But Chef Bartlett says the chefs are careful not to force flavors together that don’t belong. Some TK items, like the Achiote Mahi Mahi Tostadas, were almost entirely Mexican in nature, while the Rhode Island Squid was pure Korean.
“But if [the cuisines] happen to come together—beautiful. Like the kimchee and tofu soup—the flavor profile is a match made in heaven.”
A few times each year, chefs from each of the Zengo locations gather to brainstorm the next test kitchen.
“For three or four days we’ll come together to cook, eat a lot, draft between eight and 10 menu items, and then we’ll pick the best ones,” he says.
Some dishes from the test kitchens might transition to what Chef Bartlett calls the core menu, or the perennial favorites. The test kitchen items have also continually evolved in format, from a separate menu to a mix of large and small plates, more recently veering to small plates because guests seem to prefer them.
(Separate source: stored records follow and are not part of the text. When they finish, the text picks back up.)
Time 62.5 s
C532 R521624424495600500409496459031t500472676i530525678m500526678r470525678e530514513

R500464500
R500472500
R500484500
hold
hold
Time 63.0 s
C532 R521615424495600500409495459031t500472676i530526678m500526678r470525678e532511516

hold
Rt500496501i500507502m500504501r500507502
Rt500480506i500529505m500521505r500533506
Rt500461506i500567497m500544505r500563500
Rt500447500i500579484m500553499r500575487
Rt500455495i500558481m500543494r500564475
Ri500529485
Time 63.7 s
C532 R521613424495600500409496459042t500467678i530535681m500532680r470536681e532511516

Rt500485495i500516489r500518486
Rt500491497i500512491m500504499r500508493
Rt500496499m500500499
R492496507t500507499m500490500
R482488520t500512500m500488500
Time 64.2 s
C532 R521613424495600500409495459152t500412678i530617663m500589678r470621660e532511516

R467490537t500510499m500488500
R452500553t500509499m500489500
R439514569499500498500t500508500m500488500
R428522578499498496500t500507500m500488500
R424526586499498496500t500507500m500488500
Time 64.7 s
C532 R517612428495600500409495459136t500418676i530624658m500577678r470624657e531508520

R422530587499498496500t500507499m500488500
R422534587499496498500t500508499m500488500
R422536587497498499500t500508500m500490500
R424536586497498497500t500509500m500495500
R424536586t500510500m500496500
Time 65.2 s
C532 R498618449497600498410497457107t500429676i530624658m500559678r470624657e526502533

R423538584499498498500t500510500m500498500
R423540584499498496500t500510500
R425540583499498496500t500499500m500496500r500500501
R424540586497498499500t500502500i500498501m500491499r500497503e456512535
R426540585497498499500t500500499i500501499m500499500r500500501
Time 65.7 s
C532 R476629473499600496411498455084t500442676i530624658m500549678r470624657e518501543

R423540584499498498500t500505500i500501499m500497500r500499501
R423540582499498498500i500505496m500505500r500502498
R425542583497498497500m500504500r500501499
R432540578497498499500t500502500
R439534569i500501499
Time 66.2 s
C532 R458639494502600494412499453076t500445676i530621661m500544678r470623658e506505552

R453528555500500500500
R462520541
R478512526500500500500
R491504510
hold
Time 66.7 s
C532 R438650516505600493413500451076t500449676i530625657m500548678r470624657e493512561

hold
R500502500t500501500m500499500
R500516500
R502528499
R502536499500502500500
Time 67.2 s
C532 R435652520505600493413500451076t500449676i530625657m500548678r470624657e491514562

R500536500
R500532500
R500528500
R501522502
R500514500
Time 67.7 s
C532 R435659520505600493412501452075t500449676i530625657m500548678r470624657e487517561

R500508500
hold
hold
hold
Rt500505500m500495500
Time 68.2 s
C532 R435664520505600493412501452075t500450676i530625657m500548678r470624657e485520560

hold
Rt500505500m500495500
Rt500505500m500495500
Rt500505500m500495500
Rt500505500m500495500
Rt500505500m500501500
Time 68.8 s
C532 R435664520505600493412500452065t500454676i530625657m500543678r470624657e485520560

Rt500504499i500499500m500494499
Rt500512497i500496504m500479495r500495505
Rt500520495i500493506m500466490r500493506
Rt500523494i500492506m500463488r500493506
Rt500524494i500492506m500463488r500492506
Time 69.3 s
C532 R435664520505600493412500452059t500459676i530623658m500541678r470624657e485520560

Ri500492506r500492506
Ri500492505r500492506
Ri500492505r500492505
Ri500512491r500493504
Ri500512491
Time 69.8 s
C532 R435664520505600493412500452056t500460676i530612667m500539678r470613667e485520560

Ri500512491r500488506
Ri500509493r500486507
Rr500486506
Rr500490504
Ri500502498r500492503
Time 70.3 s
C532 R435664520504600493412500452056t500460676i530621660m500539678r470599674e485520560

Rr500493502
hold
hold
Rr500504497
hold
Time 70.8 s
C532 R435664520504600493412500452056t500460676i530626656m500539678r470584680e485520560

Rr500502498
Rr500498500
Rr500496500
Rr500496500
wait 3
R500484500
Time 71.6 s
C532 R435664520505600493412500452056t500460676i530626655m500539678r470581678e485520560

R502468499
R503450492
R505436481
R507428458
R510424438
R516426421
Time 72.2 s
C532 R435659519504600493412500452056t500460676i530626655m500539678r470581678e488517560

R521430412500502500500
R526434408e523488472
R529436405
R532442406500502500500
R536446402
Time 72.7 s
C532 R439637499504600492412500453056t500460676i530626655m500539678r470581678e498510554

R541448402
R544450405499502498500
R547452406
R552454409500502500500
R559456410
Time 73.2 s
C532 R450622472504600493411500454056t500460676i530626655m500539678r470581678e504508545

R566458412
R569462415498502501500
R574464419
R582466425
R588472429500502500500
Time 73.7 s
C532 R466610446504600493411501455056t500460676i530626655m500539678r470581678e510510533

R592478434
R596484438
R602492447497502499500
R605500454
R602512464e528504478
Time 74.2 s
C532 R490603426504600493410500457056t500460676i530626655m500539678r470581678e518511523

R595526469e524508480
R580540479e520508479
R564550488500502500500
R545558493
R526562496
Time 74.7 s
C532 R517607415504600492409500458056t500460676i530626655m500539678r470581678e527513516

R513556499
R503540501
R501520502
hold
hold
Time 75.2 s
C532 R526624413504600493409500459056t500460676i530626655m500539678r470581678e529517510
Guests also appreciate street food options, particularly in a form already familiar to them.
“We have tostadas on the menu, and a Mexican-style meatball—a couple of things that even though the end result is a bit wacky, it’s all about the vehicle so that guests can understand,” he says.
The menu is meant to be approachable, even though some exotic ingredients and combinations may be new to guests, like the chapulines (dried grasshoppers) that inspired Zengo chefs when they traveled to Mexico. Now, they attempt to source grasshoppers locally.
“Why go out of your way to find something that’s really bizarre if it’s going to sacrifice quality and freshness?” Chef Bartlett asks.
Even without grasshoppers, the test kitchens pull inspiration from two countries continents apart to keep guests wondering what is next.